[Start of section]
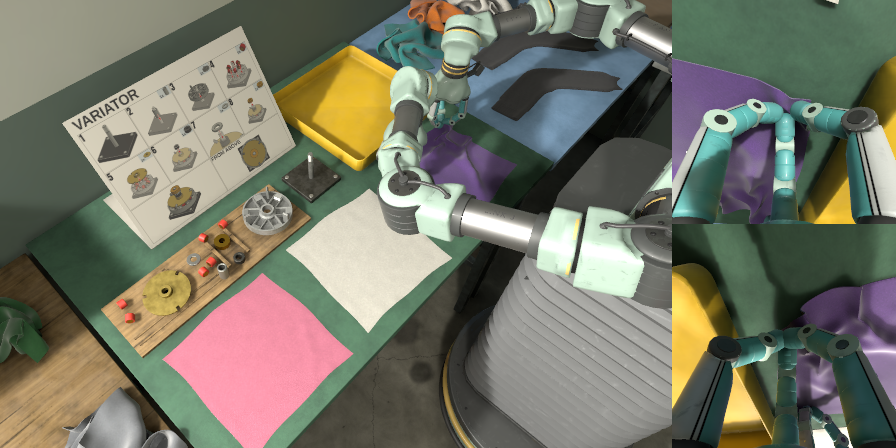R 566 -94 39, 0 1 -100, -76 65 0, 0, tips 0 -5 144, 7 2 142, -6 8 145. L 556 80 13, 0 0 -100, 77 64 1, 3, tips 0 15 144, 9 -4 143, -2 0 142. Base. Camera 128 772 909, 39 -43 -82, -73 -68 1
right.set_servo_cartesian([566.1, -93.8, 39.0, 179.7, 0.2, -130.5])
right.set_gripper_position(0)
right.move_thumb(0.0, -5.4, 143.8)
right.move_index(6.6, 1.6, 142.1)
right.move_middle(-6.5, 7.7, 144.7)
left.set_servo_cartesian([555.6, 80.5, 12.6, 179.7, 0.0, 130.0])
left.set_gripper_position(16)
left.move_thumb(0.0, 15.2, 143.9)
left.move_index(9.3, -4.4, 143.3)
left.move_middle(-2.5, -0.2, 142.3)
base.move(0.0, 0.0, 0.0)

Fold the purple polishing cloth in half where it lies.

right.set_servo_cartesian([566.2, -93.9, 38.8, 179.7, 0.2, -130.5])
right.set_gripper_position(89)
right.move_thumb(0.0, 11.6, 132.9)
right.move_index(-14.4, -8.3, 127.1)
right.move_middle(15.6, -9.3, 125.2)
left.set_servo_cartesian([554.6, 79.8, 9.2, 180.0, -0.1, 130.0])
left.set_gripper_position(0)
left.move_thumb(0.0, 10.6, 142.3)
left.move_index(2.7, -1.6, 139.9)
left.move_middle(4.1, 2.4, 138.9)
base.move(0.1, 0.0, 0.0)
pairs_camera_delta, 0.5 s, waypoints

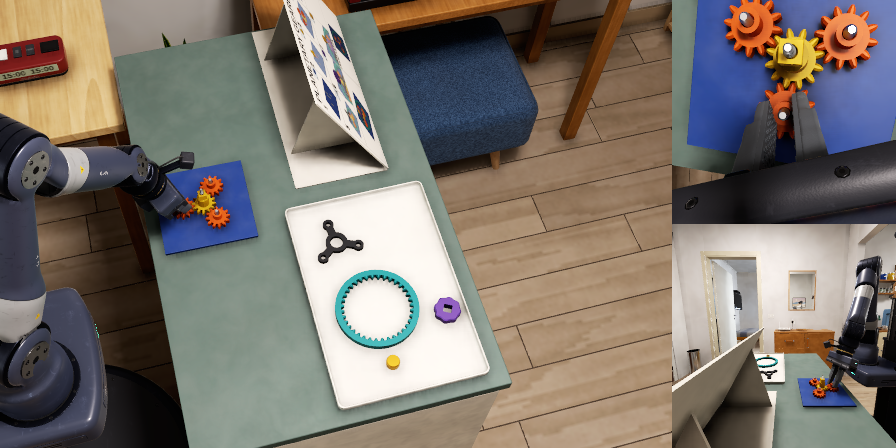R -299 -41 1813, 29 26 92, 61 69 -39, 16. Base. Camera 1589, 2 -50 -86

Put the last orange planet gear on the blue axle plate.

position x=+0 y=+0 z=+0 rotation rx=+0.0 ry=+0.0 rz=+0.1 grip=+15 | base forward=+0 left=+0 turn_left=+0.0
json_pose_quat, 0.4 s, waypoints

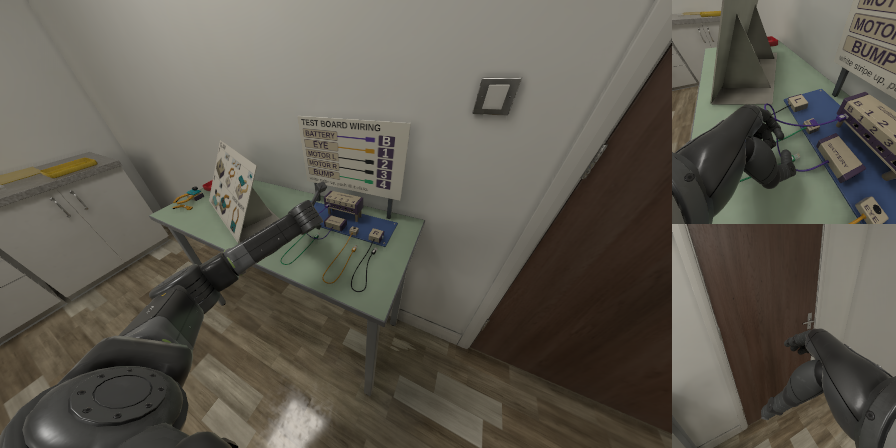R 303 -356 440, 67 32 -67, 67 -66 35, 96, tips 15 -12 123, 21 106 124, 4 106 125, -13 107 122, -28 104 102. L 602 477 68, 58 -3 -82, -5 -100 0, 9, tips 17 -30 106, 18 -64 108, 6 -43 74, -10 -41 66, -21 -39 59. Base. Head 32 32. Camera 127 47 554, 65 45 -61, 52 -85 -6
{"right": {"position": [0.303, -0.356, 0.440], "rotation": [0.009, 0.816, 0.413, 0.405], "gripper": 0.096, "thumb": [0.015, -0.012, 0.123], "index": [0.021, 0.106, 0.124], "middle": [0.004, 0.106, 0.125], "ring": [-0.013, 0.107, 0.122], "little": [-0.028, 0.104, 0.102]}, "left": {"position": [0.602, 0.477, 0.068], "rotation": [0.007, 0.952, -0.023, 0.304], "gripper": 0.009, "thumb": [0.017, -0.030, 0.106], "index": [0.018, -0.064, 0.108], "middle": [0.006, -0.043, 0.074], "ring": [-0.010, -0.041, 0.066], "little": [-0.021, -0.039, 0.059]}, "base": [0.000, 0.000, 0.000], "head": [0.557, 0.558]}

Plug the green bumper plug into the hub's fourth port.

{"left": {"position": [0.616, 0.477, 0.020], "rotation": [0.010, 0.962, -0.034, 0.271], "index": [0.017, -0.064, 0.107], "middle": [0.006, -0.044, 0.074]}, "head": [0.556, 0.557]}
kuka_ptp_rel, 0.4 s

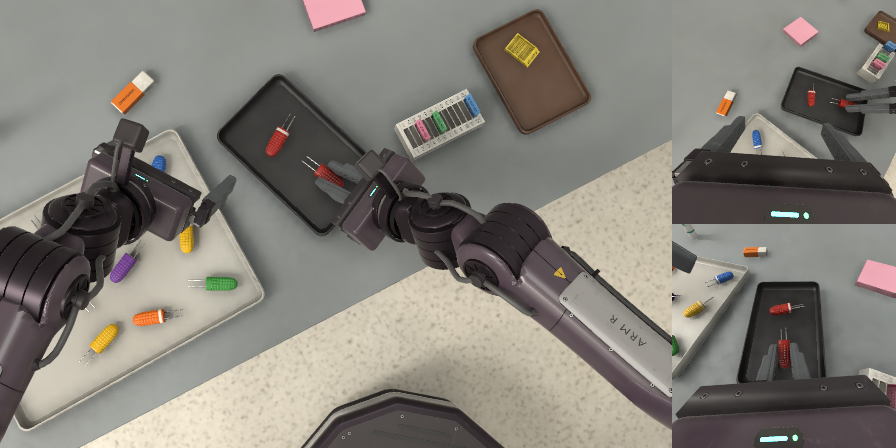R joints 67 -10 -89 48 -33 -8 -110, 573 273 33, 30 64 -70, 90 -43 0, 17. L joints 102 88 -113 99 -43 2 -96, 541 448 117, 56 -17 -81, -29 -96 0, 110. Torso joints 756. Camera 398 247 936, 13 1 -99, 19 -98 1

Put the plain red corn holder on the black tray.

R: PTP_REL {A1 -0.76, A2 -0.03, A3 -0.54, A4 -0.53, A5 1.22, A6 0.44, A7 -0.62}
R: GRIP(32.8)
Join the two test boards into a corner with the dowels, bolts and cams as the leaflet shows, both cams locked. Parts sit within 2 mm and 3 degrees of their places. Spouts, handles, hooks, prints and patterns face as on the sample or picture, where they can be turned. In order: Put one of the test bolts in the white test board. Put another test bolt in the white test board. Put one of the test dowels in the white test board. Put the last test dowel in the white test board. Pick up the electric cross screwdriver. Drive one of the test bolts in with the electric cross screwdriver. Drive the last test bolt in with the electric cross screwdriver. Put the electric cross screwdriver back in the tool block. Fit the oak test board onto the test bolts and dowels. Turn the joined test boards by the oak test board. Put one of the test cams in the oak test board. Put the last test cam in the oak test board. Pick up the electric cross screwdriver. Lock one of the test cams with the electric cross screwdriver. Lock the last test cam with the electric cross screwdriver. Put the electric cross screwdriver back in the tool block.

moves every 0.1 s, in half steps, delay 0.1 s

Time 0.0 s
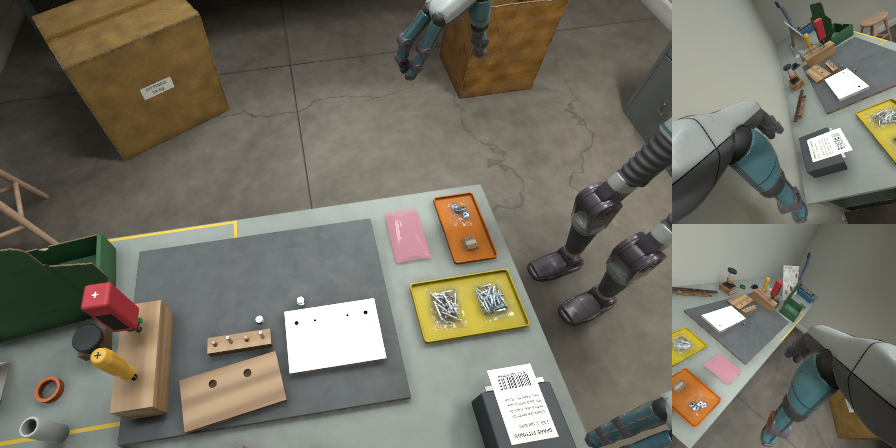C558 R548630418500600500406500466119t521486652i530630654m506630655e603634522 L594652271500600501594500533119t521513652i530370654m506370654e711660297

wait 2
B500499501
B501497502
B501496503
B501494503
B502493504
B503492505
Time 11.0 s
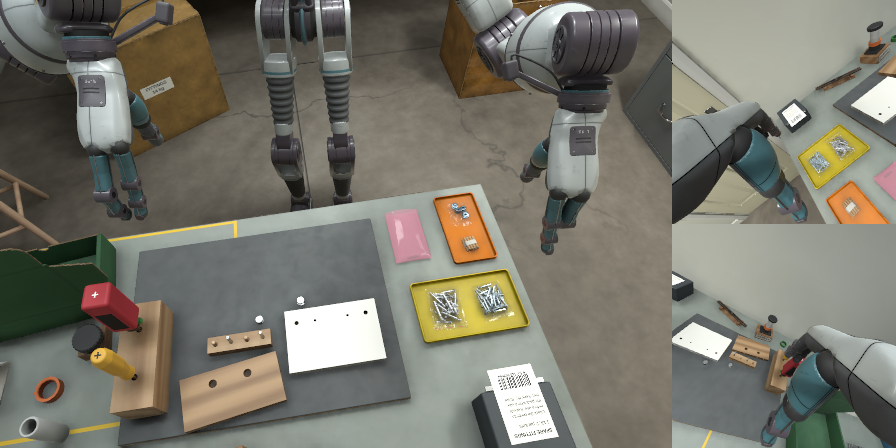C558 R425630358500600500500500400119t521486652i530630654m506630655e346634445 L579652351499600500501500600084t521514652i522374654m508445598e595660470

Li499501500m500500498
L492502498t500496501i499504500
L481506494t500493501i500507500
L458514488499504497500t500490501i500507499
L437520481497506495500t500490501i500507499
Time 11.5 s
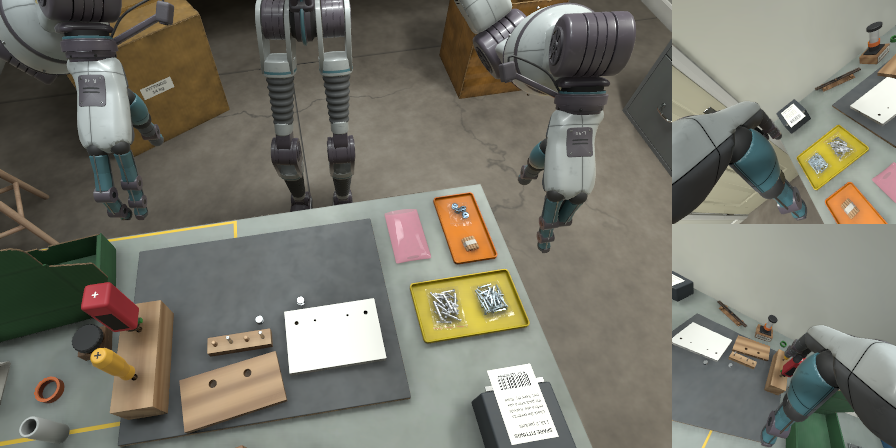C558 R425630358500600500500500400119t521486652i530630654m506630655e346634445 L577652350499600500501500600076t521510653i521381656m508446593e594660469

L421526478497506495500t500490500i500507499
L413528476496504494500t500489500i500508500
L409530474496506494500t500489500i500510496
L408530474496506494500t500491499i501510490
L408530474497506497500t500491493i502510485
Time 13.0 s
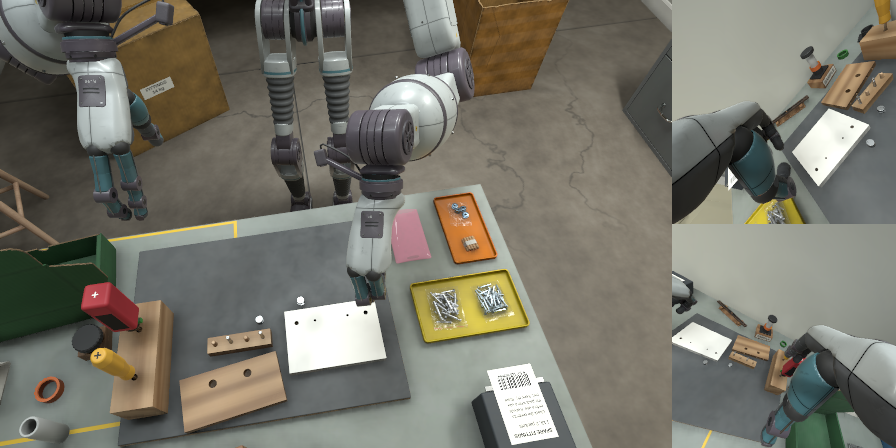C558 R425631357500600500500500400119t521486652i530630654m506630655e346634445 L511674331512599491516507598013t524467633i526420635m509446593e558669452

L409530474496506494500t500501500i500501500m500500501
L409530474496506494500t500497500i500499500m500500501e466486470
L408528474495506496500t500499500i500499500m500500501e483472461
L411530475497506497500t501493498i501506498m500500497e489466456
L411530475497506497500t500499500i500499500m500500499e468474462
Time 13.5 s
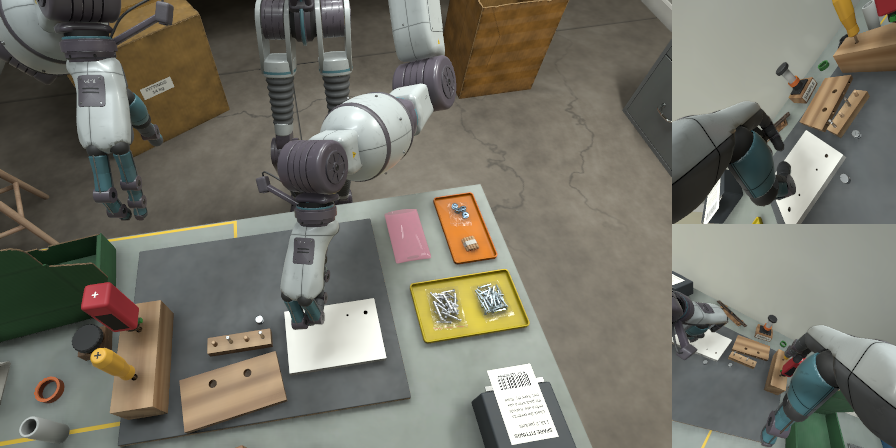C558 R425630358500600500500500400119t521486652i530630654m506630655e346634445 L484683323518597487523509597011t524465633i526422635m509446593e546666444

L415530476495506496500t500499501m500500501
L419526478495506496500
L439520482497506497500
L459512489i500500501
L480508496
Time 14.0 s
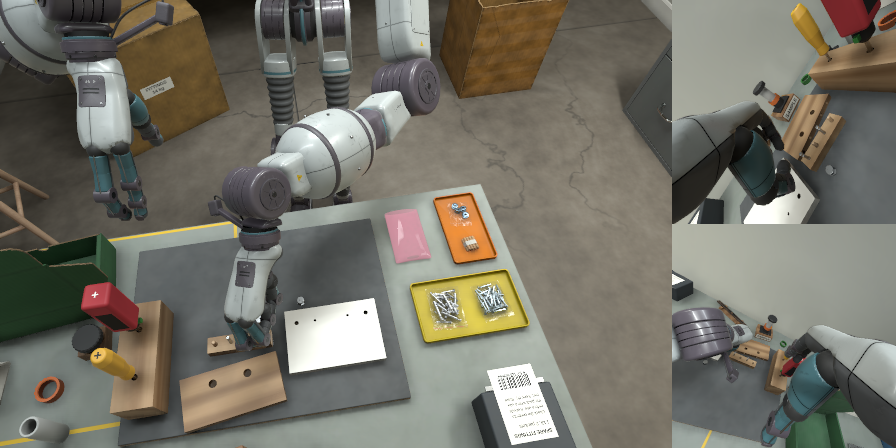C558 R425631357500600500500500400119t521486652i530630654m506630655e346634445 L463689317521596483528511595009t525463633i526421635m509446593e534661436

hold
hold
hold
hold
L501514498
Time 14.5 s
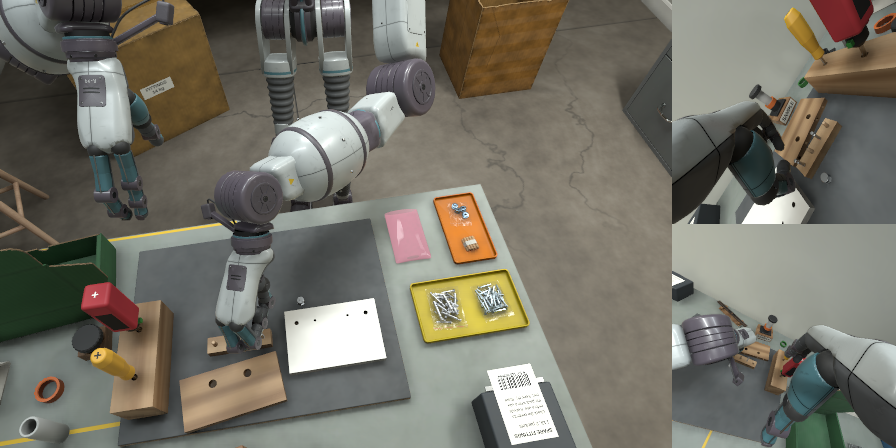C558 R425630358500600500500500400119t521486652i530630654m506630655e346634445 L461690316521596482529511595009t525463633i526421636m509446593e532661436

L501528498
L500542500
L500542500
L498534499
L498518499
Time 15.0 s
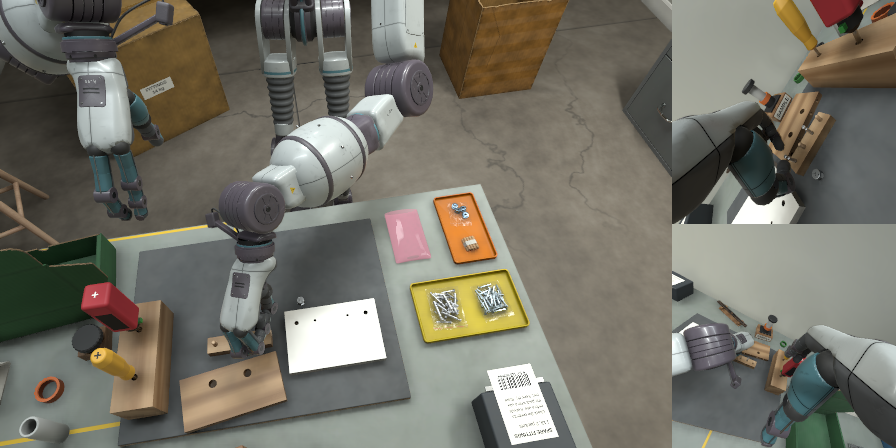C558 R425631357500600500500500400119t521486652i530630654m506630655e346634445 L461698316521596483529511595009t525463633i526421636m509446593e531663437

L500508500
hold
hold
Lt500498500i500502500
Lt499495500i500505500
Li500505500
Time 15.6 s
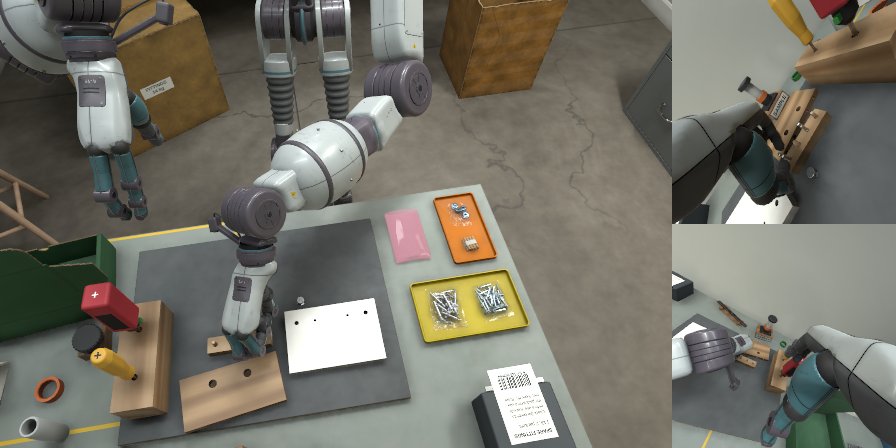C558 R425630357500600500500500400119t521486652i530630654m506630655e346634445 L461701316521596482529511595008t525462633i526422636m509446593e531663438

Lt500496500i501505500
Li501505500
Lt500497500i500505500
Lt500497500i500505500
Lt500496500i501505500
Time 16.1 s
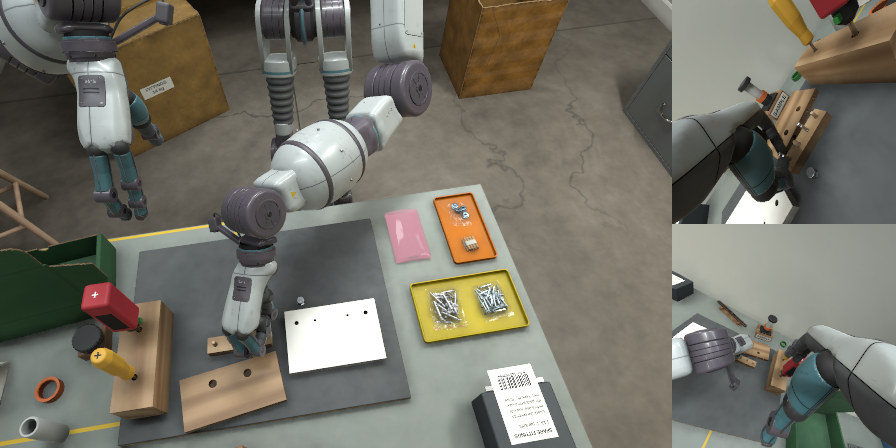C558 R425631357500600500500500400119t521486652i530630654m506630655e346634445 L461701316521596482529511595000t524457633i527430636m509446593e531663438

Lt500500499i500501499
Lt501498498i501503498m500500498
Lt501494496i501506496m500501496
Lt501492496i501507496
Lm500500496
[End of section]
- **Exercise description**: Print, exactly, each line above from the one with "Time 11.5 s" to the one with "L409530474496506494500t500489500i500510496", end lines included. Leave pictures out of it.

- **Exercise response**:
Time 11.5 s
C558 R425630358500600500500500400119t521486652i530630654m506630655e346634445 L577652350499600500501500600076t521510653i521381656m508446593e594660469

L421526478497506495500t500490500i500507499
L413528476496504494500t500489500i500508500
L409530474496506494500t500489500i500510496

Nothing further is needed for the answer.